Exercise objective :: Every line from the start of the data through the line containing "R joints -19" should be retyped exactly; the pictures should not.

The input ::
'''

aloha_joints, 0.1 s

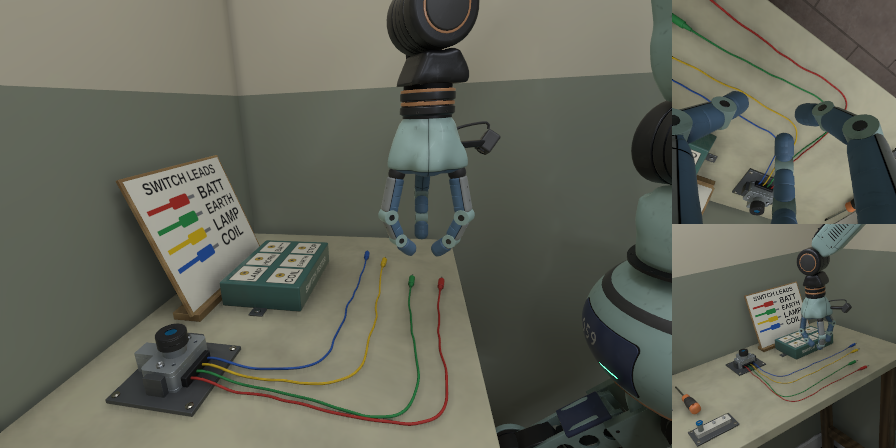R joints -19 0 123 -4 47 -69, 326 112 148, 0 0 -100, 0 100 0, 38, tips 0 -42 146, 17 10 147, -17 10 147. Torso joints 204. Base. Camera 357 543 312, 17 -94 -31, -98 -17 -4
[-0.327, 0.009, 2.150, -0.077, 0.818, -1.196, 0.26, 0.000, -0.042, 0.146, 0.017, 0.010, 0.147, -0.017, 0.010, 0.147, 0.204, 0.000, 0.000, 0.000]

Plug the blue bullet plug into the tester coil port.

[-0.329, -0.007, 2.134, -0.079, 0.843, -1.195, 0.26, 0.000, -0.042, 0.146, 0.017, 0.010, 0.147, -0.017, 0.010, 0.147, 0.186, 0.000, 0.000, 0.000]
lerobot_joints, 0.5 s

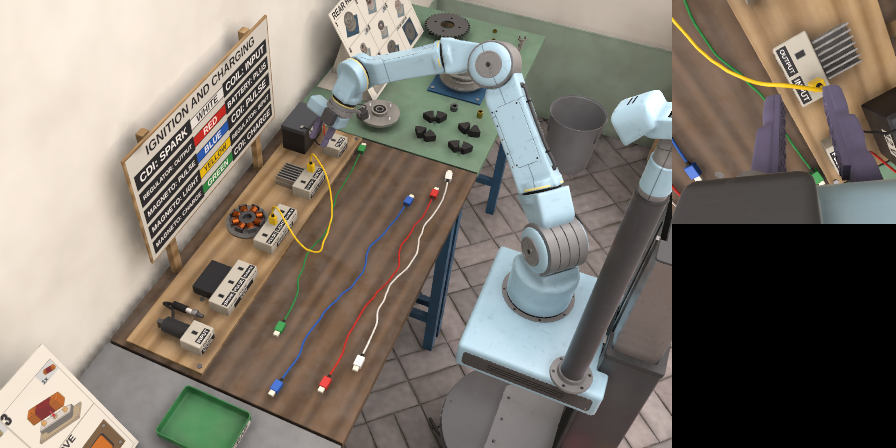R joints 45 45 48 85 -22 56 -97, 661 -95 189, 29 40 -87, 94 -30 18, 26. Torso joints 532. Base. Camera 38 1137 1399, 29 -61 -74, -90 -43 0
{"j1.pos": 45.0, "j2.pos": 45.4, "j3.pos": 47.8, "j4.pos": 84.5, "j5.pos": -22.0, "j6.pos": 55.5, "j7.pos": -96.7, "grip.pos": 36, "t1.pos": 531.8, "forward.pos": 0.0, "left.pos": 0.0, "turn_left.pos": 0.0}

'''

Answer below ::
aloha_joints, 0.1 s

R joints -19 0 123 -4 47 -69, 326 112 148, 0 0 -100, 0 100 0, 38, tips 0 -42 146, 17 10 147, -17 10 147. Torso joints 204. Base. Camera 357 543 312, 17 -94 -31, -98 -17 -4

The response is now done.